The onlineness of our time has enhanced this effect, of course. But it is not unique to us. In the eighteenth century, Adam Smith wrote:
Let us suppose that the great empire of China, with all its myriads of inhabitants, was suddenly swallowed up by an earthquake, and let us consider how a man of humanity in Europe, who had no sort of connexion with that part of the world, would be affected upon receiving intelligence of this dreadful calamity. He would, I imagine, first of all, express very strongly his sorrow for the misfortune of that unhappy people, he would make many melancholy reflections upon the precariousness of human life, and the vanity of all the labours of man, which could thus be annihilated in a moment. He would too, perhaps, if he was a man of speculation, enter into many reasonings concerning the effects which this disaster might produce upon the commerce of Europe, and the trade and business of the world in general. And when all this fine philosophy was over, when all these humane sentiments had been once fairly expressed, he would pursue his business or his pleasure, take his repose or his diversion, with the same ease and tranquility, as if no such accident had happened. The most frivolous disaster which could befal himself would occasion a more real disturbance. If he was to lose his little finger to-morrow, he would not sleep to-night; but provided he never saw them, he will snore with the most profound security over the ruin of a hundred millions of his brethren, and the destruction of that immense multitude seems plainly an object less interesting to him, than this paultry misfortune of his own.1
This phenomenon is not new, but it is greater. For now, thanks to our terminal2 connection to a chosen few internet accounts—(that is part of the problem. We suppose the internet connects us to everyone. It does not. It connects us with a very vocal minority, often with financial incentives to keep us coming back)—we have a window to all over the world. Through that window we see glimpses only, cherry-picked facts and mangled quotes, edited videos and implied motives. We see the one, missing the ninety-nine. But because our view is so narrow, limited by our human experience, we are forced to reason backwards. We see the one, and assume it is characteristic of the ninety-nine; rather, the ninety-nine million. We forget that each of those ninety-nine million is an individual, created by God in his image, with thoughts and feelings and upbringings and desires wholly foreign to our own. The real psychological warfare is to not treat the some as the all.

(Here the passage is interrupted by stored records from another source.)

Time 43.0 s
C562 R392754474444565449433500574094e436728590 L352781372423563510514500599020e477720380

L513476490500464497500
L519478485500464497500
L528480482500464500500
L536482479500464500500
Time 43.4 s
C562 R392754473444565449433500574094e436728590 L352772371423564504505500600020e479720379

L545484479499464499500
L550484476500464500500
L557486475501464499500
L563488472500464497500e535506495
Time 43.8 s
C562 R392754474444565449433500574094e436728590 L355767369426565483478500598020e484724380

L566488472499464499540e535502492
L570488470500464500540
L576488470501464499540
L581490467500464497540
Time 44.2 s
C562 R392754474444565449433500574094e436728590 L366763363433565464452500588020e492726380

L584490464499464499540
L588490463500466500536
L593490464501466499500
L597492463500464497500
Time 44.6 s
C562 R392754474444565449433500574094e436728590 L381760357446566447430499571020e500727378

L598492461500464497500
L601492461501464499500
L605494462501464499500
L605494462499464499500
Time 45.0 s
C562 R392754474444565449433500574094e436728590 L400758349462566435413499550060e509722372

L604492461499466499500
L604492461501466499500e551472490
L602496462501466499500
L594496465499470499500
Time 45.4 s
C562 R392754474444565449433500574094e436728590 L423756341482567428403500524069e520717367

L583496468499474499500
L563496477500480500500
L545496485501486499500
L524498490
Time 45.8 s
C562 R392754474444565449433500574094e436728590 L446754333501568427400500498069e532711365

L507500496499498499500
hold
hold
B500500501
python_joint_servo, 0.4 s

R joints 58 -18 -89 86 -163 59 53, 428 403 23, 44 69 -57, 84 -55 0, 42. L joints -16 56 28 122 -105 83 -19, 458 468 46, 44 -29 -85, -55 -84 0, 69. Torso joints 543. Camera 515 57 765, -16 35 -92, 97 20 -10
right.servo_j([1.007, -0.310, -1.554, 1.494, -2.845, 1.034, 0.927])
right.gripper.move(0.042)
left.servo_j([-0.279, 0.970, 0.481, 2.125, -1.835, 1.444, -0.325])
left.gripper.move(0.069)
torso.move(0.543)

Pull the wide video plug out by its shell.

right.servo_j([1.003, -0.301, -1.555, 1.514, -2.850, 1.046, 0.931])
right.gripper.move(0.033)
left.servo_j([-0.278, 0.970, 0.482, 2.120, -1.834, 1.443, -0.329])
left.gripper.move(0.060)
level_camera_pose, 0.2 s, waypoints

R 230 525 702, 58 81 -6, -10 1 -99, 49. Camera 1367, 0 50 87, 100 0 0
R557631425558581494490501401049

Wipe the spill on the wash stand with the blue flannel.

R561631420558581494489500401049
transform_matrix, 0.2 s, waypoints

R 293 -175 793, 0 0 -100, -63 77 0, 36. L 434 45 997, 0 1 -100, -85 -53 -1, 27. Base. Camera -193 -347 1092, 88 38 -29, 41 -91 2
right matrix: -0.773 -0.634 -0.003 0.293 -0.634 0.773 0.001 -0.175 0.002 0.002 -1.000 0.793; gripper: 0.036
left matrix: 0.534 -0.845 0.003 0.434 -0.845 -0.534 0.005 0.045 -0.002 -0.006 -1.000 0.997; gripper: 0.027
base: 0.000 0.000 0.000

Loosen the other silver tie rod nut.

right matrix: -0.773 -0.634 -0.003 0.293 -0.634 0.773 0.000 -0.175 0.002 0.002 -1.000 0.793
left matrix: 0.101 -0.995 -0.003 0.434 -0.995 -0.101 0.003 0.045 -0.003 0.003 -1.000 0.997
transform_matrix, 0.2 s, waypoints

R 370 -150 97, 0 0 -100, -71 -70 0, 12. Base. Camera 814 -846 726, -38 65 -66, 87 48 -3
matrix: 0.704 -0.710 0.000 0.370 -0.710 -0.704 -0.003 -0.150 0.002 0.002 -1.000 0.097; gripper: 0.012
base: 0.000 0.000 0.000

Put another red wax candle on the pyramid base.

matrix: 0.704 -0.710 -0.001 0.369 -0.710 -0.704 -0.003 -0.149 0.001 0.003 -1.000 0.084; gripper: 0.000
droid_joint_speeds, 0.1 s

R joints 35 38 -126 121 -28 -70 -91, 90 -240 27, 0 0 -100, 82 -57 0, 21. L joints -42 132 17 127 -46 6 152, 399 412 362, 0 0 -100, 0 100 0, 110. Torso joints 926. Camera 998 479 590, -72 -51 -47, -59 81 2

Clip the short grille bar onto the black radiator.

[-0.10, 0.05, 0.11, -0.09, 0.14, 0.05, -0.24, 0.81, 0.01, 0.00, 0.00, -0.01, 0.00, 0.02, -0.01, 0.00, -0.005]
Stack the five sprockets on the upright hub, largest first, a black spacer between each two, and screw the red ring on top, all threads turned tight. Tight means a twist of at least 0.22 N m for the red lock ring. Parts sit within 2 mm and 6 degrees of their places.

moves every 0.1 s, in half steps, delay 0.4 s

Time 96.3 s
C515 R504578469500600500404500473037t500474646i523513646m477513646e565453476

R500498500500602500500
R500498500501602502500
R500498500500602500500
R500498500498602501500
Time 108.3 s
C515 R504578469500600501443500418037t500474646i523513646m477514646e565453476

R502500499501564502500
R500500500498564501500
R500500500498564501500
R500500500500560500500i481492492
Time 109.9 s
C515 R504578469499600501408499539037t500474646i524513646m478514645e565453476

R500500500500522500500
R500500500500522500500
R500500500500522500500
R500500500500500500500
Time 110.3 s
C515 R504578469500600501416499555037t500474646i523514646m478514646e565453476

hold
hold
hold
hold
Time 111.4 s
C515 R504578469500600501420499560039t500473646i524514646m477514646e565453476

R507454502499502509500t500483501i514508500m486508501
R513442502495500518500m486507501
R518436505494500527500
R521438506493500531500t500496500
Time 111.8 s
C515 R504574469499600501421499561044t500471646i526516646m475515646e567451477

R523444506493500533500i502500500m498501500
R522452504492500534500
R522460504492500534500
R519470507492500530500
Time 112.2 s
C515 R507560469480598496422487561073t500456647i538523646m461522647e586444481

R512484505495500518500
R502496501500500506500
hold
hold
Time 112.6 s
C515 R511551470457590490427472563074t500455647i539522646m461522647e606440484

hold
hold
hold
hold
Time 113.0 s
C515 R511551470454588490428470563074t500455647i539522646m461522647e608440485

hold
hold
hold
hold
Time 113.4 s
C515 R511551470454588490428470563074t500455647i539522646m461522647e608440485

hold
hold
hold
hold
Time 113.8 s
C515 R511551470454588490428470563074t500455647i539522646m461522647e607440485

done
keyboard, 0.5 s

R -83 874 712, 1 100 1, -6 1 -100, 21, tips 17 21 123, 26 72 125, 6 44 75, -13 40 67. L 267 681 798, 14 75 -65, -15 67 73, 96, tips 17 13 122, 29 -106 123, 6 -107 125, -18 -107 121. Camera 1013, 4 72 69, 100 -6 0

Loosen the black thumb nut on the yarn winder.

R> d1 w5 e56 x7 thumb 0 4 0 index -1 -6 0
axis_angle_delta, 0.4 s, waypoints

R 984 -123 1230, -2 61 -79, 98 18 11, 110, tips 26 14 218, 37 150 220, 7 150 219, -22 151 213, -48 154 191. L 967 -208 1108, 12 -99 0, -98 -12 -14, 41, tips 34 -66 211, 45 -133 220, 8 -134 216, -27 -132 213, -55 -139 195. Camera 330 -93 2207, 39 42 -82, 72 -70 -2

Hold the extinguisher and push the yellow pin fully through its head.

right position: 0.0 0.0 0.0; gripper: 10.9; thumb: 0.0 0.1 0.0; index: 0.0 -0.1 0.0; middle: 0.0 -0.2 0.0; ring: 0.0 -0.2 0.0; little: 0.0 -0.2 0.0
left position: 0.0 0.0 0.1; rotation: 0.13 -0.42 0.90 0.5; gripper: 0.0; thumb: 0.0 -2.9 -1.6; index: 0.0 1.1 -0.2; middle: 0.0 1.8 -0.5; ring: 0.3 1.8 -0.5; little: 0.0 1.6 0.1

If there is a political conclusion to draw from this, it should reinforce the idea that limited and local governments are preferable. Giving single men and even single governments grand power over millions of men is doomed to failure. But the larger reminder is that we must focus on Real Life. The sphere of influence we do have is, in comparison, quite small. We must not sacrifice it for the distractions of distant, imagined issues. The only way to fight our internet-driven polarization is with genuine, real-life personal relationships. Even if ragebaiting is more fun.
Adam Smith, The Theory of Moral Sentiments. Project Gutenberg.
ter·mi·nal. (of a disease) predicted to lead to death, especially slowly; incurable.